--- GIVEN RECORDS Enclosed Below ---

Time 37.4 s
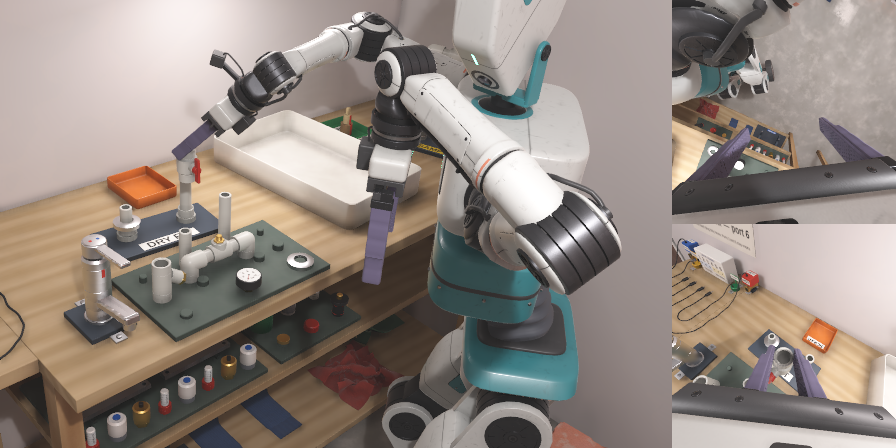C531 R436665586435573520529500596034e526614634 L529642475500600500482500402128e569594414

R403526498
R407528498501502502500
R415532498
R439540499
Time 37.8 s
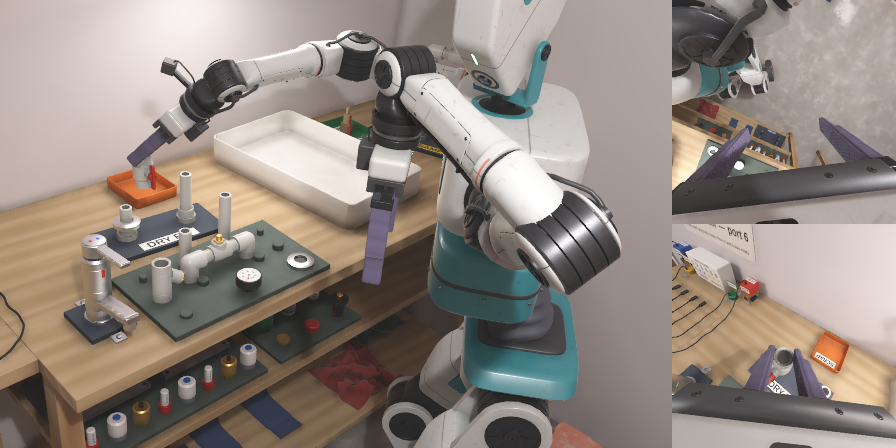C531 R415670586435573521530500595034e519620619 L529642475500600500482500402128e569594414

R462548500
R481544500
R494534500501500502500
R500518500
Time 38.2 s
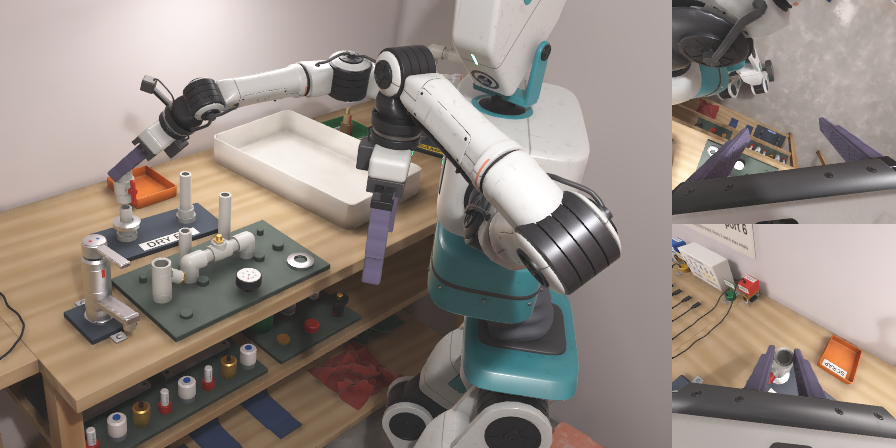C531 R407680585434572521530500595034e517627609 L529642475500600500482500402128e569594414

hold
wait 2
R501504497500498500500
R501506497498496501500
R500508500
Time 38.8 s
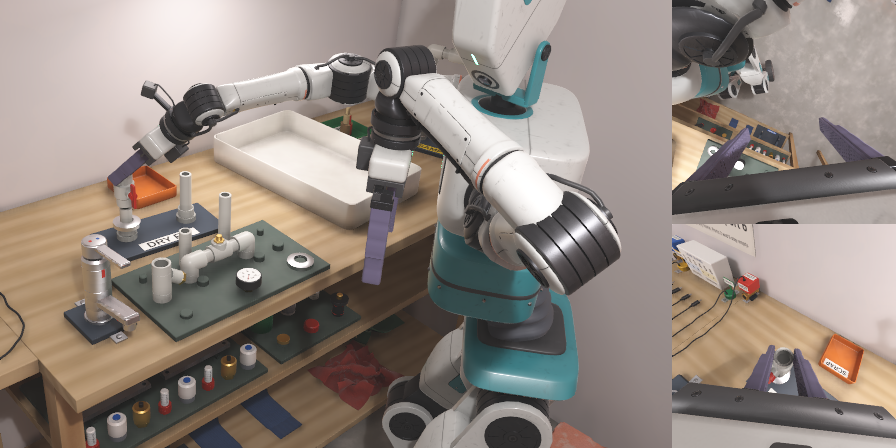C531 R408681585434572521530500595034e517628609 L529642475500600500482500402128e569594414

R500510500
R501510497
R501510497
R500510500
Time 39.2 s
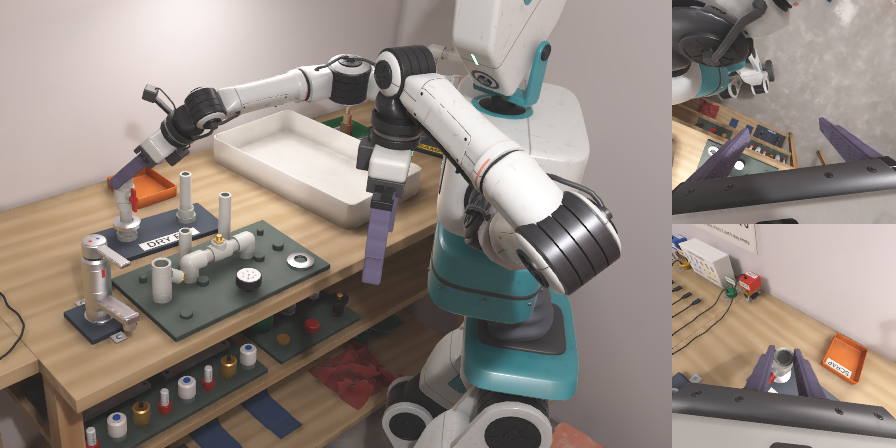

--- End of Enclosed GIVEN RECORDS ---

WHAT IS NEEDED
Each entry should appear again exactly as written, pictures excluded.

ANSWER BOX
Time 37.4 s
C531 R436665586435573520529500596034e526614634 L529642475500600500482500402128e569594414

R403526498
R407528498501502502500
R415532498
R439540499
Time 37.8 s
C531 R415670586435573521530500595034e519620619 L529642475500600500482500402128e569594414

R462548500
R481544500
R494534500501500502500
R500518500
Time 38.2 s
C531 R407680585434572521530500595034e517627609 L529642475500600500482500402128e569594414

hold
wait 2
R501504497500498500500
R501506497498496501500
R500508500
Time 38.8 s
C531 R408681585434572521530500595034e517628609 L529642475500600500482500402128e569594414

R500510500
R501510497
R501510497
R500510500
Time 39.2 s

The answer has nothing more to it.